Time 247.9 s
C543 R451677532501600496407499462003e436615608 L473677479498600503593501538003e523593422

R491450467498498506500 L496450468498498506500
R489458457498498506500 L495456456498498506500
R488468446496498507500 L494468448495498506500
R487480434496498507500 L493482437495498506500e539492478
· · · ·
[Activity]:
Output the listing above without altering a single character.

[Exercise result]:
Time 247.9 s
C543 R451677532501600496407499462003e436615608 L473677479498600503593501538003e523593422

R491450467498498506500 L496450468498498506500
R489458457498498506500 L495456456498498506500
R488468446496498507500 L494468448495498506500
R487480434496498507500 L493482437495498506500e539492478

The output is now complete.